Другие тоже не отстают: собирают косточки от арбузов и дынь, сундуки и сундучки, коробочки и кошелочки, всякие иные разности и нелепости:

«Комната Пульхерии Ивановны была вся уставлена сундуками, ящиками, ящичками и сундучочками. Множество узелков и мешков с семенами, цветочными, огородными, арбузными, висели по стенам. Множество клубков с разноцветной шерстью, лоскутков старинных платьев, шитых за полстолетия прежде, были укладены по углам в сундучках и между сундучками. Пульхерия Ивановна была большая хозяйка и собирала все, хотя иногда сама не знала, на что оно потом употребится»[60].

Куча как архетип мирового хозяйства. Может быть, и иначе: куча образуется спонтанно, не по воле и прихоти субъекта, а в силу возможных изменений, которые претерпевают вещи, вступая в строй жизни. Не является ли куча результатом разрушительного действия времени: то, что было, разрушилось, и если сохранилось что-то от бывшего единства, то лишь обломки, случайные фрагменты, руины?

Величие разрушенного: остатки и фрагменты – не свидетельства хаоса и смешение прежнего порядка с новым, а, напротив, то, что продолжает противостоять времени, хотя целое, которому оно принадлежало, невосстановимо. Отсюда эстетизация античных и римских руин в позднем Возрождении и барокко, наследуемая немецкими романтиками. Аллегорическое видение и меланхолия объявляются концептуальными, «духовными» и языковыми (троповыми) эквивалентами феномена руин. То, что утрачено, что подверглось разрушительному действию времени, оказывается высшим эстетическим образцом в сознании новой эпохи, обломок древнего храма или статуи выражает смысл отсутствующего целого примерно так же, как патина на старой бронзе может говорить нам о «подлинности» произведения искусства. Невосстановимость целого – вот что делает фрагмент столь значимым, эстетически возвышенным объектом искусства.

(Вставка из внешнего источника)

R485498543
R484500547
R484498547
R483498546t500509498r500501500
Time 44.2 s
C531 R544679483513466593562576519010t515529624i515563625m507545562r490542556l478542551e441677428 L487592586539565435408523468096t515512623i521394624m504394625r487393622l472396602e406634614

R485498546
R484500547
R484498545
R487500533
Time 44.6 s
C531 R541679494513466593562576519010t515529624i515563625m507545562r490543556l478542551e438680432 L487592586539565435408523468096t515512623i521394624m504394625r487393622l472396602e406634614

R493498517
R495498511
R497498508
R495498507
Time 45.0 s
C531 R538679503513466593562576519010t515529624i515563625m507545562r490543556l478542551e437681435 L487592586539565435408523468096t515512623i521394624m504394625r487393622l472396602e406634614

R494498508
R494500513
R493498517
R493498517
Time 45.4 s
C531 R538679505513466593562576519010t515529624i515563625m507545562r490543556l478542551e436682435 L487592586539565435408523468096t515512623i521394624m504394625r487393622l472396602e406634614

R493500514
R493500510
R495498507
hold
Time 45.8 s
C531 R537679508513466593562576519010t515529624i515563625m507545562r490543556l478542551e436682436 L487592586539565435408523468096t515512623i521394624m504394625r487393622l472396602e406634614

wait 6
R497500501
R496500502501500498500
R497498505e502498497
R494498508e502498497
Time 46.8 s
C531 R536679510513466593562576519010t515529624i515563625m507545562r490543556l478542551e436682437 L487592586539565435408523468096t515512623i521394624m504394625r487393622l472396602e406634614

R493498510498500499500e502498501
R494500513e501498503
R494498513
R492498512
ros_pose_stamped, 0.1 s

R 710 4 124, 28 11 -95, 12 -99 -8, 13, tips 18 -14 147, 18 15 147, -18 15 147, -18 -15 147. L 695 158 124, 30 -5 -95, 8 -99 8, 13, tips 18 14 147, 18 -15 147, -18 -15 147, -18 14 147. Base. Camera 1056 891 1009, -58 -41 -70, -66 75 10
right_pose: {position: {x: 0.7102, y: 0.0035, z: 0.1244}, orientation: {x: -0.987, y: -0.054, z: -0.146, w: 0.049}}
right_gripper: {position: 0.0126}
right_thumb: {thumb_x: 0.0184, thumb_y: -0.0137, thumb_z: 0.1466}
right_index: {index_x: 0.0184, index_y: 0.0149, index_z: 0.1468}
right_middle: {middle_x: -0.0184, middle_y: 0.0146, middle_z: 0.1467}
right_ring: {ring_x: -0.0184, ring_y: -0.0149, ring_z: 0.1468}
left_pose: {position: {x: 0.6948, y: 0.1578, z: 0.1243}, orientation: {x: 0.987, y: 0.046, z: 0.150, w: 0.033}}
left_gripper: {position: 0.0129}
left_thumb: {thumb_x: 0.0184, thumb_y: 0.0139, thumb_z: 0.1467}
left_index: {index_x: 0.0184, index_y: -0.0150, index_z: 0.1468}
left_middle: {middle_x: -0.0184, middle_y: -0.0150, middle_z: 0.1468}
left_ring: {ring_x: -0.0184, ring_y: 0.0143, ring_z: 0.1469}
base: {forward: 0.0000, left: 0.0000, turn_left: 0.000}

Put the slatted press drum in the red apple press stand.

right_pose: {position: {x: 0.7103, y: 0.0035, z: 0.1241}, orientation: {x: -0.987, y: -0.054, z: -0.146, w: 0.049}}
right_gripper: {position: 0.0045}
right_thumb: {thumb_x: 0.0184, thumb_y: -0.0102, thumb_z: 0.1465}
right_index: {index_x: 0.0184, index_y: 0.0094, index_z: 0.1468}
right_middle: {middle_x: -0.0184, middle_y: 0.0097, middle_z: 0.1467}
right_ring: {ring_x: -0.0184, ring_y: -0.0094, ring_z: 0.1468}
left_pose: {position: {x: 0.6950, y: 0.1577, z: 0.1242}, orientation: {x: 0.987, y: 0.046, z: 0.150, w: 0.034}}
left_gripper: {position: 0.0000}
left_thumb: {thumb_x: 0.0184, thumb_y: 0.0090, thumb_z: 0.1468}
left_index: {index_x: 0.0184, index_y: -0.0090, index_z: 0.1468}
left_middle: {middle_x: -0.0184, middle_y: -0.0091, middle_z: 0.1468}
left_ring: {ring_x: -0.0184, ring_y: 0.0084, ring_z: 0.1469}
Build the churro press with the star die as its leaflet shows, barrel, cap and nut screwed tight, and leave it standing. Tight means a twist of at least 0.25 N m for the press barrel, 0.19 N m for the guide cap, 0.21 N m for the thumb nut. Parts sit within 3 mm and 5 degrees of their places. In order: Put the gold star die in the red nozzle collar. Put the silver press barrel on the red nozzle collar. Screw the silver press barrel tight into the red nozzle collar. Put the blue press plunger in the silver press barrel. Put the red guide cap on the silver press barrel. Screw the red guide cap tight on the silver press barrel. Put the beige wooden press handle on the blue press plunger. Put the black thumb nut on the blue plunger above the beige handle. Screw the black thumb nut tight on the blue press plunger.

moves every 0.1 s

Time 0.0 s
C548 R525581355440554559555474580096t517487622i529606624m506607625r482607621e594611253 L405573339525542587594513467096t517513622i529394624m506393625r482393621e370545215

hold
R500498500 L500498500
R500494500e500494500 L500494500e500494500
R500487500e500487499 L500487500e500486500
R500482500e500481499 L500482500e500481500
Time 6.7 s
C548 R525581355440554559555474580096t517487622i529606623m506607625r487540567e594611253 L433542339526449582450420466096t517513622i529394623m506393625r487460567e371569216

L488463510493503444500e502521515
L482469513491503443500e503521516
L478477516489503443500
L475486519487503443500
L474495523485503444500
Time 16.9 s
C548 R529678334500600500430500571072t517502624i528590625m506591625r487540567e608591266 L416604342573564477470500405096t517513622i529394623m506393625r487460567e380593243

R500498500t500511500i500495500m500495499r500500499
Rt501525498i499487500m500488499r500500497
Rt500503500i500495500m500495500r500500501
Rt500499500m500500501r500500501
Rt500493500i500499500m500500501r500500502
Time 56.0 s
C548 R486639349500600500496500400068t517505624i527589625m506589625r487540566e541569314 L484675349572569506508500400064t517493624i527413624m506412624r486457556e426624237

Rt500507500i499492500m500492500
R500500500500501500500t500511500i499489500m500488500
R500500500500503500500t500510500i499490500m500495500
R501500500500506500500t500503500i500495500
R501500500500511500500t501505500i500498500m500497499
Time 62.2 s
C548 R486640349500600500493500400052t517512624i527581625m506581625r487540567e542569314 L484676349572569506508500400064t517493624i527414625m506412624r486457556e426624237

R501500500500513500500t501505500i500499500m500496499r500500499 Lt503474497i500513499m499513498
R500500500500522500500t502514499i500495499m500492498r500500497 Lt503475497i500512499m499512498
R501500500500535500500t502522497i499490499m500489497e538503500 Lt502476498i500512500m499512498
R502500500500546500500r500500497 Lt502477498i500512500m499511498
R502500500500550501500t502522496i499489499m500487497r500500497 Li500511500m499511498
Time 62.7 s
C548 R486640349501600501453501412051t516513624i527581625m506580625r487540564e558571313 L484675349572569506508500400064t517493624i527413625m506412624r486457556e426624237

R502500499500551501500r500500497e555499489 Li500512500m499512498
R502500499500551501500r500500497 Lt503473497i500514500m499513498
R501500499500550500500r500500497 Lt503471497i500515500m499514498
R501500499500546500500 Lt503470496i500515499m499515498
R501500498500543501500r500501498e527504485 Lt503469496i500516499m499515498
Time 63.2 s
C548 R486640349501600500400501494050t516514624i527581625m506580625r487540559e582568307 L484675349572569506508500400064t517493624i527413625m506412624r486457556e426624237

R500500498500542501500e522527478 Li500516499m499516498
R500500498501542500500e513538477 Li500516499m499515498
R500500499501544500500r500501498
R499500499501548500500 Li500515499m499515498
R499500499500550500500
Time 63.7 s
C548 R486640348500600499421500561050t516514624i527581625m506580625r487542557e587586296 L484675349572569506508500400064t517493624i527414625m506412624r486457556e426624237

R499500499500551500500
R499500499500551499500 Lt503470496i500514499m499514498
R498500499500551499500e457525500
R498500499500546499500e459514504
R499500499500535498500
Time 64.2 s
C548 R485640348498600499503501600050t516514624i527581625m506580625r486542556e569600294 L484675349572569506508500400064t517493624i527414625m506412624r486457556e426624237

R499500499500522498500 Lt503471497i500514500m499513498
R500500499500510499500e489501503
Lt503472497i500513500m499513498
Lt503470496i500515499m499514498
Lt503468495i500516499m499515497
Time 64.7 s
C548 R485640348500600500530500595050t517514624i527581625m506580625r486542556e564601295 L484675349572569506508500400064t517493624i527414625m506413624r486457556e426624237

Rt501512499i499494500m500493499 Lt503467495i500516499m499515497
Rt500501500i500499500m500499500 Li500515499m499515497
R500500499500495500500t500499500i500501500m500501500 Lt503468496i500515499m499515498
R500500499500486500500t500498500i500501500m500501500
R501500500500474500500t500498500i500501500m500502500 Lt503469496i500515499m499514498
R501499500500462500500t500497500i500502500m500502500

Не менее важно и другое: «Руина же означает, что в исчезнувшее и разрушенное произведение искусства вросли другие силы и формы, силы и формы природы, и из того, что уже есть в ней от природы, возникла новая целостность, характерное единство»[61]. У Гоголя в описании сада Плюшкина мы найдем чрезвычайно близкое: «Словом, все было как-то пустынно-хорошо, как не выдумать ни природе, ни искусству, но как бывает только тогда, когда они соединяются вместе, когда по нагроможденному, часто без толку, труду человека пройдет окончательным резцом своим природа, облегчит тяжелые массы, уничтожит грубо ощутимую правильность и нищенские прорехи, сквозь которые проглядывает не скрытый нагой план, и даст чудную теплоту всему, что создалось в хладе размеренной чистоты и опрятности»[62]. Однако в эстетике руины мы встречаемся, пожалуй, с главной причиной распада вещей: именно человеческая пассивность допускает разрушение рукотворного мира. Эта пассивность может интерпретироваться по-разному: и как черта характера («чрезмерная скупость»), но и как нечто такое, что не укладывается в тему скупости, например, психическое заболевание («клептомания» и «анорексия» персонажа). Или, как у Гоголя: когда он описывает усадебный дом Плюшкина, скупость этого героя предстает не как человеческая, а как природная сила опустошения, извечный ход Природы, который может быть приостановлен человеческой волей, но возобновляется, как только она ослабевает… вещное становится частью природного, теряет живые связи с человеческим усилием и заботой, все высвобождается друг от друга, рассыпается на мельчайшие части и детали.